Mitos, leyendas, cuentos de hadas, todos están llenos de intrigas de poder y alcoba por la corona de los reinos; intrigas entre príncipes, princesas y tiranos.
¿Cuál es la principal razón para que la trama edípica devuelva al héroe a su reino natal? ¿Para que se consuma un incesto, o para acceder al trono que le corresponde por legitimidad? ¿Cuál es el complejo que padece Edipo en realidad? ¿Es una regresión al pasado infantil, o una progresión hacia su destino de madurez, como príncipe que tiene que demostrar su capacidad adulta para gobernar sobre el pueblo para el que nació predestinado hacerlo, y ser rey?
Edipo, Rex.
En Mysterium Coniunctionis, Jung dice: “Al representar el rey generalmente una personalidad superior que suele ser objeto de una estimación no ordinaria, se ha convertido en el portador de un mito, es decir, destinatario de las manifestaciones del inconsciente colectivo. La parafernalia externa de la realeza nos lo muestra muy claramente. La corona simboliza su relación con el sol, emitiendo sus rayos; su manto enjoyado es el firmamento estrellado; el orbe es una réplica del mundo; el elevado trono lo exalta por encima de la multitud; el tratamiento de “Majestad” lo acerca a los dioses. Cuanto más retrocedemos en la historia más evidente se vuelve la divinidad del rey.
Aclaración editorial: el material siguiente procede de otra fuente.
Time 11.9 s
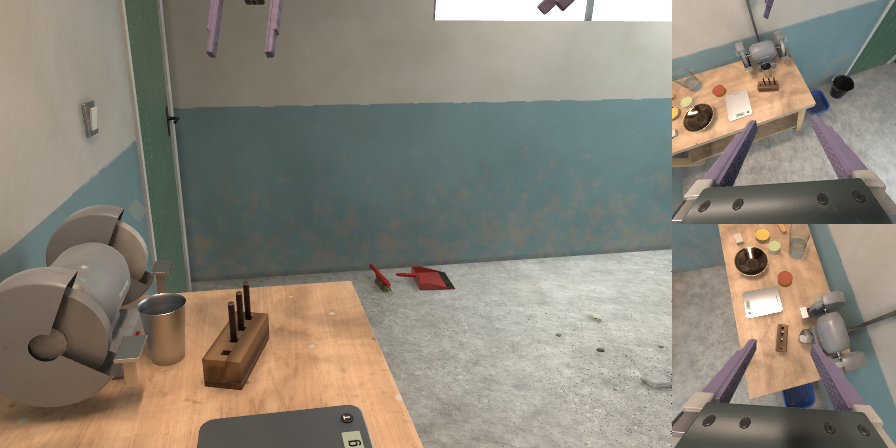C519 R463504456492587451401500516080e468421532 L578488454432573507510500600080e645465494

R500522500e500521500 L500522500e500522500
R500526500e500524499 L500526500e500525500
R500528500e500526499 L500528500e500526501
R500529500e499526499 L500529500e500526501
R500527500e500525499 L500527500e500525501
El derecho divino de los reyes ha sobrevivido hasta tiempos muy recientes, y los Emperadores Romanos usurparon incluso el título de dios y exigían el culto a su persona. En Oriente Medio toda la esencia de la realeza se basaba mucho más en creencias teológicas que políticas. Allí la psique de toda la nación era la base verdadera e indiscutible de la realeza: el rey era evidentemente la fuente mágica del bienestar y la prosperidad de toda la comunidad organizada formada por hombres, animales y plantas; de él emanaba la vida y la prosperidad de sus súbditos, el aumento de los rebaños, la fertilidad de la tierra. Esta significación de la realeza no fué algo inventado a posteriori; supone un a priori psíquico que se remonta muy profundamente en la prehistoria y se aproxima mucho a constituir una revelación natural de la estructura psíquica (…)” (11).
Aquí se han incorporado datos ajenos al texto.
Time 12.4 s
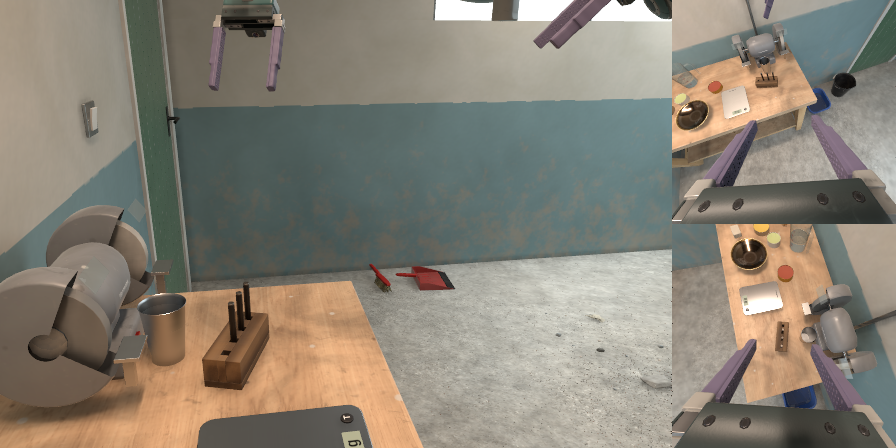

El simbolismo del rey nos remite automáticamente a las ideas de realización, diferenciación, consciencia, valor, civilización, cultura, progreso, evolución, logro. Llegar a serlo es comúnmente la meta mítica heroica; como dije antes, por sobre todo bajo el designio de la masculinidad. El rey es el representante supremo y más diferenciado de una cultura, su quintaesencia. Representa su más alto valor, un valor civilizador. “El rey es la tierra”, por eso las tribulaciones de Edipo, de todos los labdácidas, y de Tebas y su pueblo, van de consuno. Más allá de su significancia colectiva, sociocultural, en la estructura psíquica individual el símbolo del rey refleja el núcleo de la consciencia, su escala de valor, su más alto logro y poder y su máxima diferenciación. Representa la voluntad más acabada, la quintaesencia del ego, el centro del yo. Más en propiedad y profundidad significa el punto de contacto, más estrecho o más amplio, en que el ego encarna al Self. Claro, el Self significa el ideal de autorrealización psíquica, por eso allí donde el yo ha logrado una corona legítima, allí donde ha logrado “ser rey”, ha triunfado como héroe en cierta forma y ha alcanzado una más o menos alta (según el logro en relación con el supremo Rex, el Self), madurez, diferenciación y autorrealización.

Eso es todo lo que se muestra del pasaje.